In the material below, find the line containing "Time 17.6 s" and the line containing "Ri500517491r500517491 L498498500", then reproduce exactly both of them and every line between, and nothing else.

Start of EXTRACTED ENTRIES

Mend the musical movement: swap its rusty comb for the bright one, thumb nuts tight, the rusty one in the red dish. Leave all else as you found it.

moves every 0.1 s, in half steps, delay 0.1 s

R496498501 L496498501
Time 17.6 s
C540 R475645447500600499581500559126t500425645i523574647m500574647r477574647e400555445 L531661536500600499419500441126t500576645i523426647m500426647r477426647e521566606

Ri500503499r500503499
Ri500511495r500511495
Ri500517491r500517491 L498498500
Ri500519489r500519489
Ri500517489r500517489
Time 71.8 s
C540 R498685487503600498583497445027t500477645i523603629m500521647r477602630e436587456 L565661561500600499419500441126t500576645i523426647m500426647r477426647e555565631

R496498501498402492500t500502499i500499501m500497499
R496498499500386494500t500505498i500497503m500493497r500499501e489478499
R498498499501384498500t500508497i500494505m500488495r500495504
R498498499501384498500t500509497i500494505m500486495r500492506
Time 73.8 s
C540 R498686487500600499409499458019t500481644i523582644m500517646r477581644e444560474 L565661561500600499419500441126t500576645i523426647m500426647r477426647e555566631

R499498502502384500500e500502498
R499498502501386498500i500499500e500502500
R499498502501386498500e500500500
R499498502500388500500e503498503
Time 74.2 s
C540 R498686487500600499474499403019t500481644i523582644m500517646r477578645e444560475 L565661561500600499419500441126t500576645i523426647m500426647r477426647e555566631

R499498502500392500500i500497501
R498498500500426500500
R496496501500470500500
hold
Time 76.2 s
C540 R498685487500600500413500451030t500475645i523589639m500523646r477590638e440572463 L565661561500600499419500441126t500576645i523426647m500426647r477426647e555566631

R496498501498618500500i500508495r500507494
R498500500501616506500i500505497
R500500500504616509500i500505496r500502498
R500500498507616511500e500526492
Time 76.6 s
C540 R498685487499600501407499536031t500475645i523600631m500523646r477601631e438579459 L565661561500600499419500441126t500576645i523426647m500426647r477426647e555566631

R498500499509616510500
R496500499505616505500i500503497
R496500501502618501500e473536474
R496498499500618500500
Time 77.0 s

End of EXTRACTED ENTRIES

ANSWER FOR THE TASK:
Time 17.6 s
C540 R475645447500600499581500559126t500425645i523574647m500574647r477574647e400555445 L531661536500600499419500441126t500576645i523426647m500426647r477426647e521566606

Ri500503499r500503499
Ri500511495r500511495
Ri500517491r500517491 L498498500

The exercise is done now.